FPGAs contain an array of programmable logic blocks, and a hierarchy of reconfigurable interconnects. The interconnects allow these blocks to be configured in various ways after manufacturing. Compared to other chips, FPGAs provide a combination of programmability and performance.

FPGAs vs. CPU, GPU, and ASIC

The following diagram and table show how FPGAs compare to other processors.

Diagram of Azure Machine Learning service FPGA comparison

Processor Description
Application-specific integrated circuits ASICs Custom circuits, such as Google's TensorFlow Processor Units (TPU), provide the highest efficiency. They can't be reconfigured as your needs change.
Field-programmable gate arrays FPGAs FPGAs, such as those available on Azure, provide performance close to ASICs. They are also flexible and reconfigurable over time, to implement new logic.
Graphics processing units GPUs A popular choice for AI computations. GPUs offer parallel processing capabilities, making it faster at image rendering than CPUs.
Central processing units CPUs General-purpose processors, the performance of which isn't ideal for graphics and video processing.

FPGAs on Azure are based on Intel's FPGA devices, which data scientists and developers use to accelerate real-time AI calculations. This FPGA-enabled architecture offers performance, flexibility, and scale, and is available on Azure.

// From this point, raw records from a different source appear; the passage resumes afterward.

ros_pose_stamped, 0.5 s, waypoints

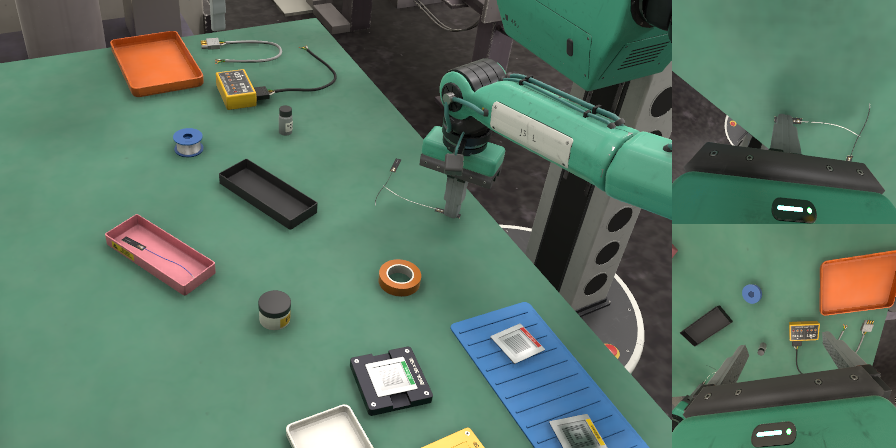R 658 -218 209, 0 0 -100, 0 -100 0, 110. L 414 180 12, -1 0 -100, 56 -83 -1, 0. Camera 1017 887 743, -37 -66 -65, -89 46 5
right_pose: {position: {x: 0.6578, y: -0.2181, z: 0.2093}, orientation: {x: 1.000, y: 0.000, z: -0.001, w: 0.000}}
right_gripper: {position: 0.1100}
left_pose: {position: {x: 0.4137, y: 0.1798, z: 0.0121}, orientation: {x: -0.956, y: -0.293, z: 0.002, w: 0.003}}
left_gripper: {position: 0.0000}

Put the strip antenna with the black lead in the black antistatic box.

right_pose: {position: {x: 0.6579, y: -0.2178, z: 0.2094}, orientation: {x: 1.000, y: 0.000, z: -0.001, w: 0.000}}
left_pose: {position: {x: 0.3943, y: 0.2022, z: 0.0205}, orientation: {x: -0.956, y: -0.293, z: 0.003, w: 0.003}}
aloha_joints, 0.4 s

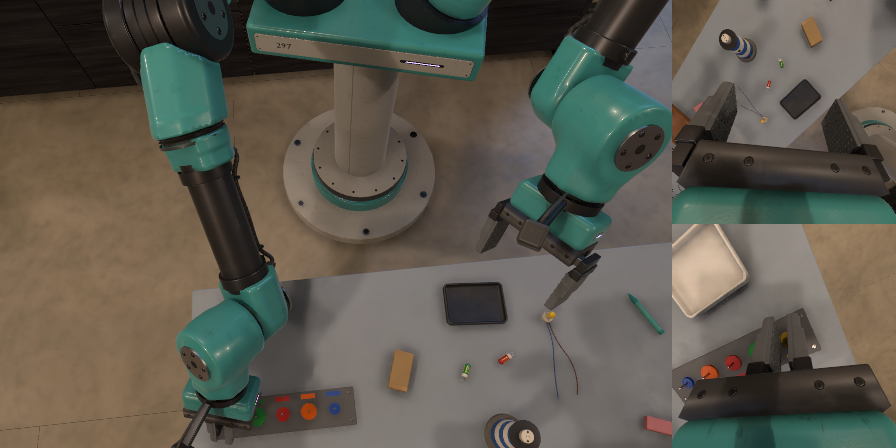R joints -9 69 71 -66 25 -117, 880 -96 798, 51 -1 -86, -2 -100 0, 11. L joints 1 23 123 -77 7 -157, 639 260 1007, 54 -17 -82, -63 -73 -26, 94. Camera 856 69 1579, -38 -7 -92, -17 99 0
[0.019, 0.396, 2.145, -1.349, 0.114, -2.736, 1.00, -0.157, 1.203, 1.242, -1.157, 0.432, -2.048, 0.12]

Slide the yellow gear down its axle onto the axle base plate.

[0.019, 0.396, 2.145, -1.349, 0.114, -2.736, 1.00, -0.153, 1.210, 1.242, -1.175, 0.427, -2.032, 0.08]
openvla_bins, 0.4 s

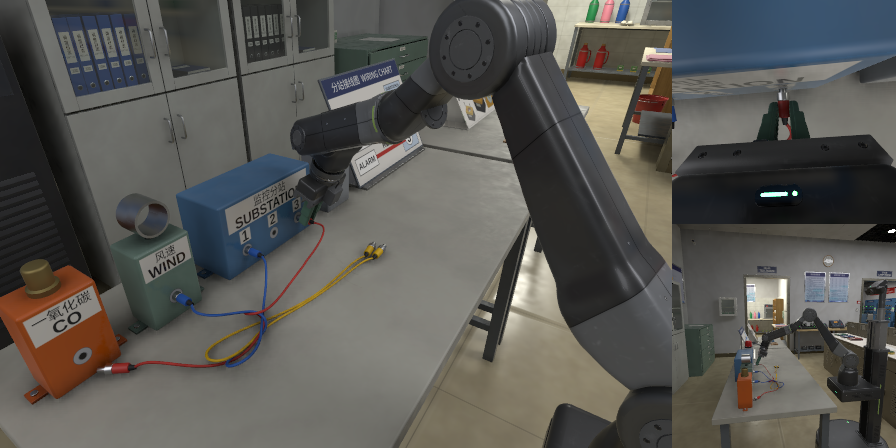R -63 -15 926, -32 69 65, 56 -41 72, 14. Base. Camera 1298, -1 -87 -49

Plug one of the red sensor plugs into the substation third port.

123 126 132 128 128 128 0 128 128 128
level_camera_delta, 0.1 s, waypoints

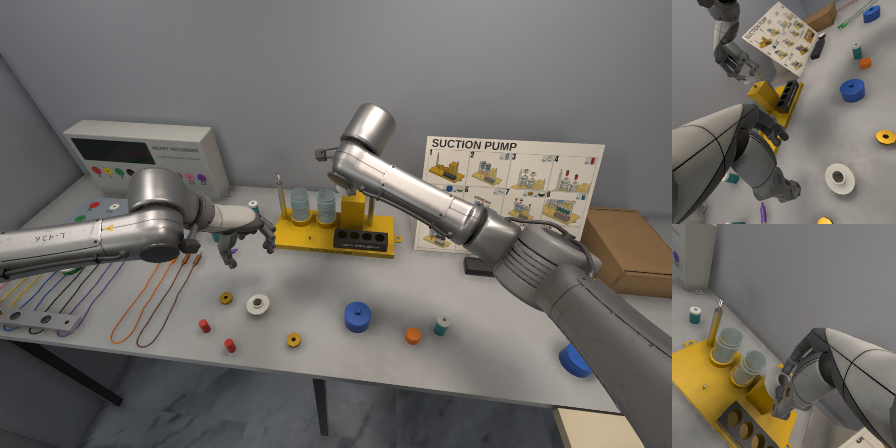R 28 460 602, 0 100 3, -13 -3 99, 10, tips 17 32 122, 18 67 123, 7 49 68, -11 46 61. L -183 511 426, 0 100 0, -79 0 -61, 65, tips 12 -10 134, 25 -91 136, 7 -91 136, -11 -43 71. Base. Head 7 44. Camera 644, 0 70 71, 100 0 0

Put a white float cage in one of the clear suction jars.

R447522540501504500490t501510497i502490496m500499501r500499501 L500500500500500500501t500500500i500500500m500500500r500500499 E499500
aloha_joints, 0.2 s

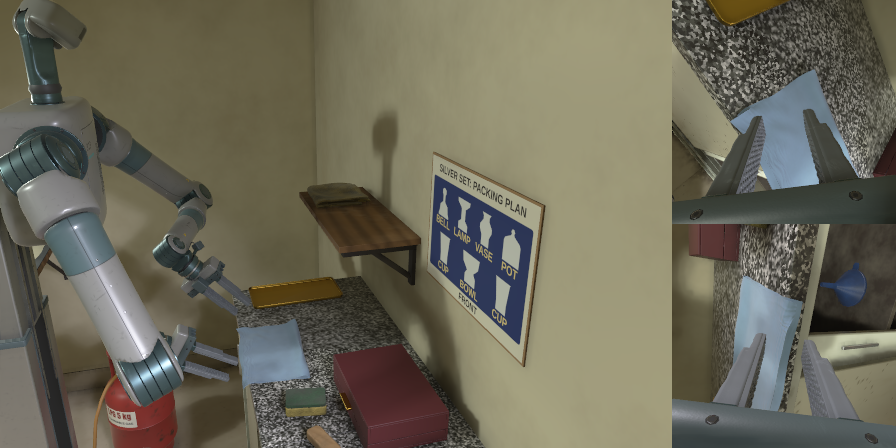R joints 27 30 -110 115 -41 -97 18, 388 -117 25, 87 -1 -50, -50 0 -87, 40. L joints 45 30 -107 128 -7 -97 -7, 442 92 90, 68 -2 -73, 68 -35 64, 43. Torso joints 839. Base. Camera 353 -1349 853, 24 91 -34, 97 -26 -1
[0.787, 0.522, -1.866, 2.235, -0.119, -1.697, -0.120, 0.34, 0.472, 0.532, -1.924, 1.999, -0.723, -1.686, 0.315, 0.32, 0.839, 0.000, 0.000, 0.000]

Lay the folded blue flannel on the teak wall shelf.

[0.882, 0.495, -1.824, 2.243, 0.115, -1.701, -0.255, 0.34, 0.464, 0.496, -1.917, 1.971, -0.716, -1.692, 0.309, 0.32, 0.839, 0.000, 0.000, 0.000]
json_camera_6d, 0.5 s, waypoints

FPGAs make it possible to achieve low latency for real-time inference (or model scoring) requests. Asynchronous requests (batching) aren't needed. Batching can cause latency, because more data needs to be processed. Implementations of neural processing units don't require batching; therefore the latency can be many times lower, compared to CPU and GPU processors.

Reconfigurable power

You can reconfigure FPGAs for different types of machine learning models. This flexibility makes it easier to accelerate the applications based on the most optimal numerical precision and memory model being used. Because FPGAs are reconfigurable, you can stay current with the requirements of rapidly changing AI algorithms.

What's supported on Azure

Microsoft Azure is the world's largest cloud investment in FPGAs. Using this FPGA-enabled hardware architecture, trained neural networks run quickly and with lower latency. Azure can parallelize pre-trained deep neural networks (DNN) across FPGAs to scale out your service. The DNNs can be pre-trained, as a deep featurizer for transfer learning, or fine-tuned with updated weights.

FPGAs on Azure supports:

  • Image classification and recognition scenarios
  • TensorFlow deployment
  • Intel FPGA hardware

These DNN models are currently available:

  • ResNet 50
  • ResNet 152
  • DenseNet-121
  • VGG-16
  • SSD-VGG

FPGAs are available in these Azure regions:

  • East US
  • Southeast Asia
  • West Europe
  • West US 2

Important

To optimize latency and throughput, your client sending data to the FPGA model should be in one of the regions above (the one you deployed the model to).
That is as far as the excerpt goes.